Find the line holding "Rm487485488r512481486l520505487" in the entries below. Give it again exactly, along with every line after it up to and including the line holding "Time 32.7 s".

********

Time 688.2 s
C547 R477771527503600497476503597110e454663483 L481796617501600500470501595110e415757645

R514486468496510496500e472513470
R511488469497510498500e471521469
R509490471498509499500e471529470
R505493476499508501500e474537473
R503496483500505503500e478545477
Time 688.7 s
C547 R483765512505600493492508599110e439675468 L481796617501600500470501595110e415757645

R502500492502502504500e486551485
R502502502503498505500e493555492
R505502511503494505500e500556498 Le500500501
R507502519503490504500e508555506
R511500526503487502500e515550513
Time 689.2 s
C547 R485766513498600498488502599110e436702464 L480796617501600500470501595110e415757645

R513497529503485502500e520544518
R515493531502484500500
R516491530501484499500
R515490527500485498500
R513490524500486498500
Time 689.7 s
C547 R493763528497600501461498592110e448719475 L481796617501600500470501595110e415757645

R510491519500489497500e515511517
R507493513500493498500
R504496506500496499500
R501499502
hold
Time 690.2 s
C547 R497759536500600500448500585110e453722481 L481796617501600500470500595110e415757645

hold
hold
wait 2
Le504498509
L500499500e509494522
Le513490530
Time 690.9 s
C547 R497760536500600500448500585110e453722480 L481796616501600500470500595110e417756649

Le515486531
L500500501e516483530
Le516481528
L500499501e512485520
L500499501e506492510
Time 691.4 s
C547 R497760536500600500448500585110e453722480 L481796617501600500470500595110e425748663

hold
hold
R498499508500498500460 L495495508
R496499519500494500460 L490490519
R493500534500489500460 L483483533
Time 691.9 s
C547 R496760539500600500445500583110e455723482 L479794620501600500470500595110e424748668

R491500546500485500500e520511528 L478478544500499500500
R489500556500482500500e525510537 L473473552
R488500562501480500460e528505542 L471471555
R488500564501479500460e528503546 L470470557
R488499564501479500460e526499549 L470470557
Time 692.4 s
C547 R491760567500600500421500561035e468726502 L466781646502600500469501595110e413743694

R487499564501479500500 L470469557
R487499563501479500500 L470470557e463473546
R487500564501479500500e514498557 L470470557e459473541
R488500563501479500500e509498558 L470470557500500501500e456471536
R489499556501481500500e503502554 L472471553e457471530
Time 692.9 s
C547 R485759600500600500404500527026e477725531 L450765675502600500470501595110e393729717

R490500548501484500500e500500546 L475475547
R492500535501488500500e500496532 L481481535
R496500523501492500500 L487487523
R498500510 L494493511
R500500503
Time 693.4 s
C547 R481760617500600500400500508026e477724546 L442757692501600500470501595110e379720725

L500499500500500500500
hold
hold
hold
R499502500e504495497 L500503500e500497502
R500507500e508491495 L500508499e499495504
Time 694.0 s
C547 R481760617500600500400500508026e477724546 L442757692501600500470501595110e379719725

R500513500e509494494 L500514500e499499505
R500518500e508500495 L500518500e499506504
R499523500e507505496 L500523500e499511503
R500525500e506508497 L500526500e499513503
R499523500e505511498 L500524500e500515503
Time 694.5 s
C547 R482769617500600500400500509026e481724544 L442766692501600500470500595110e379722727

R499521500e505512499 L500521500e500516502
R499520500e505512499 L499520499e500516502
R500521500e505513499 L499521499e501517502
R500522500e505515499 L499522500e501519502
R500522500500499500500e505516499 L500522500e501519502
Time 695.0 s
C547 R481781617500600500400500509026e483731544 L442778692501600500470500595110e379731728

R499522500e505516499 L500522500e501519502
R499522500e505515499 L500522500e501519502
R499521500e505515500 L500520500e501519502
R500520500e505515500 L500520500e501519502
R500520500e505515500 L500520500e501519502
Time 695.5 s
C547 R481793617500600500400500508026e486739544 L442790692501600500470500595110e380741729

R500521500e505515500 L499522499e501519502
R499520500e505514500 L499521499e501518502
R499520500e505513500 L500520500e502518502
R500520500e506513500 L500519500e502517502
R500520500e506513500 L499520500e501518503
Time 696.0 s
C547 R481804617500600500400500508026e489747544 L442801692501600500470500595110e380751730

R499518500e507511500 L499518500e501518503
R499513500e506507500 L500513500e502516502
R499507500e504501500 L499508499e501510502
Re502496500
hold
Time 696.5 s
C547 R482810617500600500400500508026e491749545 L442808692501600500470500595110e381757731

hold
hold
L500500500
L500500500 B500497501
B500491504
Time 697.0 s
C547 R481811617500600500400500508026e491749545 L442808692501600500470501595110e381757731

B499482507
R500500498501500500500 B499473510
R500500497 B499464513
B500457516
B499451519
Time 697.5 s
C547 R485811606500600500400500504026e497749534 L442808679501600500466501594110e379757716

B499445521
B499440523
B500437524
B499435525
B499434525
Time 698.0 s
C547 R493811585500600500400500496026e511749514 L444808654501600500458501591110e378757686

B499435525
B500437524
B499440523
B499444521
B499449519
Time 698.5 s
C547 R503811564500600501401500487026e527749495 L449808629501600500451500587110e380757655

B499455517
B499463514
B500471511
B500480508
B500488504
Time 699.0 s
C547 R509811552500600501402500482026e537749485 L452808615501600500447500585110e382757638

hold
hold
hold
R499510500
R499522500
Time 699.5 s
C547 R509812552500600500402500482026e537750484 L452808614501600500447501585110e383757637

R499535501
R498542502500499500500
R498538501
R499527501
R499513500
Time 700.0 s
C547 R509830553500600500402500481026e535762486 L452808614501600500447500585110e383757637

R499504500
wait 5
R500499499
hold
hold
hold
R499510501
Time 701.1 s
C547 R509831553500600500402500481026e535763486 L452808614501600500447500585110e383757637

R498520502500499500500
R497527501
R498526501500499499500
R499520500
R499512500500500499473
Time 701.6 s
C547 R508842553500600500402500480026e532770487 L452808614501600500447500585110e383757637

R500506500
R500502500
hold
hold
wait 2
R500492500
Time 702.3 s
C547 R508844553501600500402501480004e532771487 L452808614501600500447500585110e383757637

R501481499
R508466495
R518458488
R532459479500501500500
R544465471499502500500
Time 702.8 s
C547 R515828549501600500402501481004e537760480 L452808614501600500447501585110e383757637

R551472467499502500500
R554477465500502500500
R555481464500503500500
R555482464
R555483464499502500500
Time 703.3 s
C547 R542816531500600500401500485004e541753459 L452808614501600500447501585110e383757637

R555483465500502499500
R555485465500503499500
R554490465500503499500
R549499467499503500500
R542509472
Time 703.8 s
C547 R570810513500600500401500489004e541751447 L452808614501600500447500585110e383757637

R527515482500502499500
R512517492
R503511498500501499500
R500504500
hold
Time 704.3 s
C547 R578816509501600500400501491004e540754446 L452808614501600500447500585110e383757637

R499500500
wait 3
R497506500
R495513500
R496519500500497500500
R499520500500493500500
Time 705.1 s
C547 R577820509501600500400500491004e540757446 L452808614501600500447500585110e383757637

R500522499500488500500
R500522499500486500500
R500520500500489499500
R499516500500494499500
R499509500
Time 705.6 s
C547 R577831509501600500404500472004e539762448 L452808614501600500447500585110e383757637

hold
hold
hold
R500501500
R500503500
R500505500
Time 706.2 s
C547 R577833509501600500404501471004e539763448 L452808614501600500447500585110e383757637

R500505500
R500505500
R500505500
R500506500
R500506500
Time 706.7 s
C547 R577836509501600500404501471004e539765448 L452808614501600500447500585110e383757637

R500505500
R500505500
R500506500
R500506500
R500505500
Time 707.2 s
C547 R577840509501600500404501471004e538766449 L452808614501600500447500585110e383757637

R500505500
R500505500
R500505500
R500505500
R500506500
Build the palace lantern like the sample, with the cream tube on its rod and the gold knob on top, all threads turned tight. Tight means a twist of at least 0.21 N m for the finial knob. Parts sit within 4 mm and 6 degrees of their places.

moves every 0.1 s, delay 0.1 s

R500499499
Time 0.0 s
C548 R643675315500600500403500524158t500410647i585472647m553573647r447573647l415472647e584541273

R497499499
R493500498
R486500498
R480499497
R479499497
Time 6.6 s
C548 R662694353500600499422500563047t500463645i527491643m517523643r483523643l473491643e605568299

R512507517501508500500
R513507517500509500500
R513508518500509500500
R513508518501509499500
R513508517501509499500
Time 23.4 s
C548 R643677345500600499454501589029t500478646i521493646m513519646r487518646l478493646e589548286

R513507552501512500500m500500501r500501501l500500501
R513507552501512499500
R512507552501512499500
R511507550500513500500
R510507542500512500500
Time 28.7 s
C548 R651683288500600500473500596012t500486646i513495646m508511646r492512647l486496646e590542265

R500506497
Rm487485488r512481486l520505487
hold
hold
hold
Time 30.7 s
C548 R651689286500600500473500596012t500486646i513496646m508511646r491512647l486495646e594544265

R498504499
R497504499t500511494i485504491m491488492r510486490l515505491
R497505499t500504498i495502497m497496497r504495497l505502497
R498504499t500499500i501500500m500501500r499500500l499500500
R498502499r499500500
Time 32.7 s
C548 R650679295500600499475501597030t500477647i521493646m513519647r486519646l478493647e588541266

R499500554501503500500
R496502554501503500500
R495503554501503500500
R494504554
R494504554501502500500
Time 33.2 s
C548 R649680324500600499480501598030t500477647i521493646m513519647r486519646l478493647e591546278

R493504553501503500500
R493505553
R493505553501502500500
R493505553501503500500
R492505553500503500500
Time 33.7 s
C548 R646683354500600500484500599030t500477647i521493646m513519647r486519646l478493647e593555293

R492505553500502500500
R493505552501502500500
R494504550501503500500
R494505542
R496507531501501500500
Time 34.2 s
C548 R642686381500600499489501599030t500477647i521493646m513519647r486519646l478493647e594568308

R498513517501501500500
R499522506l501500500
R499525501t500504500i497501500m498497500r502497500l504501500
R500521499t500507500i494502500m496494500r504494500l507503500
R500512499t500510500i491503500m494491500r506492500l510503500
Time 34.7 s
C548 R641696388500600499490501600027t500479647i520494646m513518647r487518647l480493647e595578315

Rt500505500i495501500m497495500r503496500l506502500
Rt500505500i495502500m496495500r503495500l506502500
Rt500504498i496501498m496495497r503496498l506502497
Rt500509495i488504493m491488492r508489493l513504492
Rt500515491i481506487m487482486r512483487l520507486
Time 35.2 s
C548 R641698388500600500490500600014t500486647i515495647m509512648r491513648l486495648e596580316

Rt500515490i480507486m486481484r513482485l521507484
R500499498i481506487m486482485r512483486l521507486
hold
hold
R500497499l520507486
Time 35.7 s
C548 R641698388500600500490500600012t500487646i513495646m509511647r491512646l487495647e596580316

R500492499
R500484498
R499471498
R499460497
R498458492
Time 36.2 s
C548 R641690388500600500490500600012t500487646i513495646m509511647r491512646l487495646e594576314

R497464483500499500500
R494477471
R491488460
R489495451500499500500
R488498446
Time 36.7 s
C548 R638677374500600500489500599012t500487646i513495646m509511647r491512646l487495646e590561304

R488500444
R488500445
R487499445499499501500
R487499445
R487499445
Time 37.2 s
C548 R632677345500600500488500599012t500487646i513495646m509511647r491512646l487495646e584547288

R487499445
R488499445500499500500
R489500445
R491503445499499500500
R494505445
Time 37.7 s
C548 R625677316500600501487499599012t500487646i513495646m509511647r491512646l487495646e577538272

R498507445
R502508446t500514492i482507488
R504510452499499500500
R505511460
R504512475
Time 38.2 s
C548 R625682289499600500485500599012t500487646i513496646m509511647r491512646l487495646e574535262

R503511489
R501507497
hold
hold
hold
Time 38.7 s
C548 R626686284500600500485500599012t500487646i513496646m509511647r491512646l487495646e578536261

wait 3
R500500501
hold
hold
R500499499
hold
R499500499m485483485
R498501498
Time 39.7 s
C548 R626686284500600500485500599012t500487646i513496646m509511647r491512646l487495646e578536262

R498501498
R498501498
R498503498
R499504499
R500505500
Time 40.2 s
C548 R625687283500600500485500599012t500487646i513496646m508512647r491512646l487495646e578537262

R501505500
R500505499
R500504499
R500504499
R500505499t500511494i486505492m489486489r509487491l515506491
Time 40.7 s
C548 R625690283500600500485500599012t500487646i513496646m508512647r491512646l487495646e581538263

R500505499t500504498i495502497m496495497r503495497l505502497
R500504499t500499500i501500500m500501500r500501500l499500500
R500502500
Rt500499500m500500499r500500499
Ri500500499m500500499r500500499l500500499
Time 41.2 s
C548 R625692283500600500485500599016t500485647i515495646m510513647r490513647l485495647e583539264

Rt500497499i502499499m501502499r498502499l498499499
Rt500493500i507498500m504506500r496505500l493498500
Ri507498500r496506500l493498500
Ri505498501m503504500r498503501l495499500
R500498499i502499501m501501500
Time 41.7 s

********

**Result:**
Rm487485488r512481486l520505487
hold
hold
hold
Time 30.7 s
C548 R651689286500600500473500596012t500486646i513496646m508511646r491512647l486495646e594544265

R498504499
R497504499t500511494i485504491m491488492r510486490l515505491
R497505499t500504498i495502497m497496497r504495497l505502497
R498504499t500499500i501500500m500501500r499500500l499500500
R498502499r499500500
Time 32.7 s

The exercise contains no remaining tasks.